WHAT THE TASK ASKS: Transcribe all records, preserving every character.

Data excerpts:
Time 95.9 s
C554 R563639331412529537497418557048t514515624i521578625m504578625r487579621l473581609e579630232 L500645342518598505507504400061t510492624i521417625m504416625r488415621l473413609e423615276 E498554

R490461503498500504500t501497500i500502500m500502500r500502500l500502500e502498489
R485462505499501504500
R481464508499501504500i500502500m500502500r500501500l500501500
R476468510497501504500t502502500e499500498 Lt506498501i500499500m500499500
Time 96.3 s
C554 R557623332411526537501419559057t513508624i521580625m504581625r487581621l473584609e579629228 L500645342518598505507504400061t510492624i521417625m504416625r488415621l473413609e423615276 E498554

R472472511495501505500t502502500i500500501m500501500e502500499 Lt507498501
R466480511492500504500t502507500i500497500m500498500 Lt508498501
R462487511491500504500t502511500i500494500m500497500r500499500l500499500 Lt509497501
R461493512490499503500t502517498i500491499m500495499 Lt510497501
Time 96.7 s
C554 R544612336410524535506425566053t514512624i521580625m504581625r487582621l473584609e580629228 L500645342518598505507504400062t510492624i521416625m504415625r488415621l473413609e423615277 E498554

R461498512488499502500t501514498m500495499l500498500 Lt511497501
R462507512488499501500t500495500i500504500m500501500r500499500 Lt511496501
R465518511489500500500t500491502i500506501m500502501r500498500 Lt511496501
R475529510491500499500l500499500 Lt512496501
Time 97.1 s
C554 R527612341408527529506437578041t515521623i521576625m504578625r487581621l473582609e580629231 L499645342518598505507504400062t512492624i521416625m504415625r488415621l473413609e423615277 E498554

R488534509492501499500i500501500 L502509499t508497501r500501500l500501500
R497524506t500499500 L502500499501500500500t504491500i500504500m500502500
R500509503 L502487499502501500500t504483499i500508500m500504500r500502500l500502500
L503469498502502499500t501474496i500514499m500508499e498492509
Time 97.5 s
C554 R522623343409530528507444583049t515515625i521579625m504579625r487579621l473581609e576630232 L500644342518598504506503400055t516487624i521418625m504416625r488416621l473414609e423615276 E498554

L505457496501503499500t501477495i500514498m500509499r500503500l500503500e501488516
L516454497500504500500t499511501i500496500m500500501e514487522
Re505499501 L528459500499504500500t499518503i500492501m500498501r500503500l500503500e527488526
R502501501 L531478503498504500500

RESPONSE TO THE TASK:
Time 95.9 s
C554 R563639331412529537497418557048t514515624i521578625m504578625r487579621l473581609e579630232 L500645342518598505507504400061t510492624i521417625m504416625r488415621l473413609e423615276 E498554

R490461503498500504500t501497500i500502500m500502500r500502500l500502500e502498489
R485462505499501504500
R481464508499501504500i500502500m500502500r500501500l500501500
R476468510497501504500t502502500e499500498 Lt506498501i500499500m500499500
Time 96.3 s
C554 R557623332411526537501419559057t513508624i521580625m504581625r487581621l473584609e579629228 L500645342518598505507504400061t510492624i521417625m504416625r488415621l473413609e423615276 E498554

R472472511495501505500t502502500i500500501m500501500e502500499 Lt507498501
R466480511492500504500t502507500i500497500m500498500 Lt508498501
R462487511491500504500t502511500i500494500m500497500r500499500l500499500 Lt509497501
R461493512490499503500t502517498i500491499m500495499 Lt510497501
Time 96.7 s
C554 R544612336410524535506425566053t514512624i521580625m504581625r487582621l473584609e580629228 L500645342518598505507504400062t510492624i521416625m504415625r488415621l473413609e423615277 E498554

R461498512488499502500t501514498m500495499l500498500 Lt511497501
R462507512488499501500t500495500i500504500m500501500r500499500 Lt511496501
R465518511489500500500t500491502i500506501m500502501r500498500 Lt511496501
R475529510491500499500l500499500 Lt512496501
Time 97.1 s
C554 R527612341408527529506437578041t515521623i521576625m504578625r487581621l473582609e580629231 L499645342518598505507504400062t512492624i521416625m504415625r488415621l473413609e423615277 E498554

R488534509492501499500i500501500 L502509499t508497501r500501500l500501500
R497524506t500499500 L502500499501500500500t504491500i500504500m500502500
R500509503 L502487499502501500500t504483499i500508500m500504500r500502500l500502500
L503469498502502499500t501474496i500514499m500508499e498492509
Time 97.5 s
C554 R522623343409530528507444583049t515515625i521579625m504579625r487579621l473581609e576630232 L500644342518598504506503400055t516487624i521418625m504416625r488416621l473414609e423615276 E498554

L505457496501503499500t501477495i500514498m500509499r500503500l500503500e501488516
L516454497500504500500t499511501i500496500m500500501e514487522
Re505499501 L528459500499504500500t499518503i500492501m500498501r500503500l500503500e527488526
R502501501 L531478503498504500500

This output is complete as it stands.